Birds in the Sycamore Area
by John Thomson
In an effort to direct Phil Stone's Natural History of the Potomac Valley more specifically to the Sycamore area, I asked birder John Heidemann for a short piece on the local the local bird life. He demurred. I persisted in my demands. Acquiescing, he turned in a comprehensive list: 75 different birds! 38 of these he listed as "most common", 29 as "common", and 8 as "occasional." For the Sycamorean birdwatcher, they are listed below.
On our Island I think we take most birds for granted -- as they do us. We go about our separate ways and passively accept the other's presence. An exception to this rule is the grumbling over the droppings left by our geese on the canoe float and ferry landing. But, then, the geese regard us as the intruders, failing to recognize our century of occupation, as they have established a pattern of year-round residence. Migratory though they are considered, they have decided the assured supply of food provided by Sycamore Island -- by Ken Fassler, in fact -- is of greater importance. When Ken appears, they come honking and shouting for their breakfast, dinner, supper, or just a passing snack.
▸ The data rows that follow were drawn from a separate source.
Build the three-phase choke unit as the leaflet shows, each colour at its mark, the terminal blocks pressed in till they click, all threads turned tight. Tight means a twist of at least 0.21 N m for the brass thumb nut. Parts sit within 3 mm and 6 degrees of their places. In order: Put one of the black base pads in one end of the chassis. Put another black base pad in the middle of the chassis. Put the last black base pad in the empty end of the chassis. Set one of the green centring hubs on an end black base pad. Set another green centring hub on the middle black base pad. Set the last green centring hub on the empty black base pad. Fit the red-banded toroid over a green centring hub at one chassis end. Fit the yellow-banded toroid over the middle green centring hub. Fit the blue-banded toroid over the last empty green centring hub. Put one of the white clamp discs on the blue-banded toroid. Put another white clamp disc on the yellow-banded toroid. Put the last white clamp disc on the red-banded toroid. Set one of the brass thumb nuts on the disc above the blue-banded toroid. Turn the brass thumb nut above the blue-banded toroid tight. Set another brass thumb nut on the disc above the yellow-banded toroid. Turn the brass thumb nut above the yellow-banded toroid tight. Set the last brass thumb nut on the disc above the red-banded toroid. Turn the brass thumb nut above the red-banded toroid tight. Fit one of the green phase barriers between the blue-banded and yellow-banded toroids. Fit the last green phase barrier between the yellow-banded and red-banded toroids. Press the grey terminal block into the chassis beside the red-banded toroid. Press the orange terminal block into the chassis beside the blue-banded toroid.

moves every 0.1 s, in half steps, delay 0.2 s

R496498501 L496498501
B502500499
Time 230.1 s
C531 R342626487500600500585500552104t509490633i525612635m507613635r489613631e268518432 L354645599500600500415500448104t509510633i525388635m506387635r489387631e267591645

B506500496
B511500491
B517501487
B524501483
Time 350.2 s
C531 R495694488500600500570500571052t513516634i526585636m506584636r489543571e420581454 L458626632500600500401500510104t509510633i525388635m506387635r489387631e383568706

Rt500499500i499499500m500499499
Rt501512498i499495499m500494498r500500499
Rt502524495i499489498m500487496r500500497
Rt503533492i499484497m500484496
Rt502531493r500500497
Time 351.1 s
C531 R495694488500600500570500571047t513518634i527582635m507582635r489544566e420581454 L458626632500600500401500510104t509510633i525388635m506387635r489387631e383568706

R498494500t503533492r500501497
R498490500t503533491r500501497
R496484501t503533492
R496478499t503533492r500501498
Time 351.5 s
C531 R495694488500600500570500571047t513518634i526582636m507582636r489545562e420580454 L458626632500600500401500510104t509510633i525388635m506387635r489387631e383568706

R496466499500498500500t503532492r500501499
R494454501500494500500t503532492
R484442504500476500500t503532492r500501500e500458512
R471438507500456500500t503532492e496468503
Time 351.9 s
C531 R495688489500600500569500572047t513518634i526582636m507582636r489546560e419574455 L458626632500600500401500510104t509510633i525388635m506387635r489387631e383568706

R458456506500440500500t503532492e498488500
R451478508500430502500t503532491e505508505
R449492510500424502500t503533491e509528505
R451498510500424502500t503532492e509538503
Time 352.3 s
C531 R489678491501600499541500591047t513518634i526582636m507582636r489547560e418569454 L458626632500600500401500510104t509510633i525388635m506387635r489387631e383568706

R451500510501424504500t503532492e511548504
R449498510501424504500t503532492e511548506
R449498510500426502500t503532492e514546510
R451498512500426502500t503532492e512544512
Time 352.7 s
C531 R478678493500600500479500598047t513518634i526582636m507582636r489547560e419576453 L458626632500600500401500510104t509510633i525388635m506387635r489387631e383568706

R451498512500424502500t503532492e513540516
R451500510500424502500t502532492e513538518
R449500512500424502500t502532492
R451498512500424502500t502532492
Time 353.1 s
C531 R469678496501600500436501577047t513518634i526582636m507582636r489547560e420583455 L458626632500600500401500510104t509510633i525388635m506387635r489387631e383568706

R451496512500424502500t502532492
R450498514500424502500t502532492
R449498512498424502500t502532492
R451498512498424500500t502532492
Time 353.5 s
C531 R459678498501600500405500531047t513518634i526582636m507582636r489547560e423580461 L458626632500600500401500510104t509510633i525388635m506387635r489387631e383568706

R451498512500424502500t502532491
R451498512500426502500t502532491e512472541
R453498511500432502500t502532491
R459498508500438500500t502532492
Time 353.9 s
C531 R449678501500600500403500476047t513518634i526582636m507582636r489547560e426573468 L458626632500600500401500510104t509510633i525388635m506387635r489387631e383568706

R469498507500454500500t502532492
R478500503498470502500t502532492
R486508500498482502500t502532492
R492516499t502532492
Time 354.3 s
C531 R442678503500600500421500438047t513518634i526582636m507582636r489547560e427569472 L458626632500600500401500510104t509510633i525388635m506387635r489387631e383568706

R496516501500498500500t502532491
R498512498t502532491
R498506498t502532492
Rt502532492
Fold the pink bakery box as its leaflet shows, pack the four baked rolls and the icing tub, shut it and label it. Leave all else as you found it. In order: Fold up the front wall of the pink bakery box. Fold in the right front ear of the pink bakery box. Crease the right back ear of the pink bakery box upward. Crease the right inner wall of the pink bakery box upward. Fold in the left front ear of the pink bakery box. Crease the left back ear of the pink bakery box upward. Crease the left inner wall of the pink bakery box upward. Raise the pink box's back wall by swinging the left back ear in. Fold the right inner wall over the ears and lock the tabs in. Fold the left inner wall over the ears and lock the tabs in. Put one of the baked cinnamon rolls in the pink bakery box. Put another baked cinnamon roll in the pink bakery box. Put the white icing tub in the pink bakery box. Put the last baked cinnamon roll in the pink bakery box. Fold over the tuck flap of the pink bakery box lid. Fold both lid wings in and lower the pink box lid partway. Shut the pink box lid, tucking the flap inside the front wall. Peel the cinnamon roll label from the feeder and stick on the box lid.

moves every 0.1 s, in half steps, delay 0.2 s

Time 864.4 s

The pileated woodpecker, which also regards the Island as its home, has always taken me by surprise. It is so spectacular -- so large (crow sized) and so unexpected when it comes flying across one's line of vision. Its red crest catches the eye as does its loud call: Kuk-kuk, kuk-kuk, kuk-kuk. I have yet to see it show any sign of fear of human beings, and delight that it shares with us our home on the river.
When paddling up river from Sycamore one of the common sights is of large birds, with a six-foot wingspread, soaring high over the water, searching the rocks, islets and river banks for potential foodstuffs. This is the Turkey vulture. One of the fascinating sights of one canoe outing was to pass a host (flock is too small) of these red-headed black birds roosting in a dead tree. Completely fearless, they stared at us and only move up a branch or two if we got too close.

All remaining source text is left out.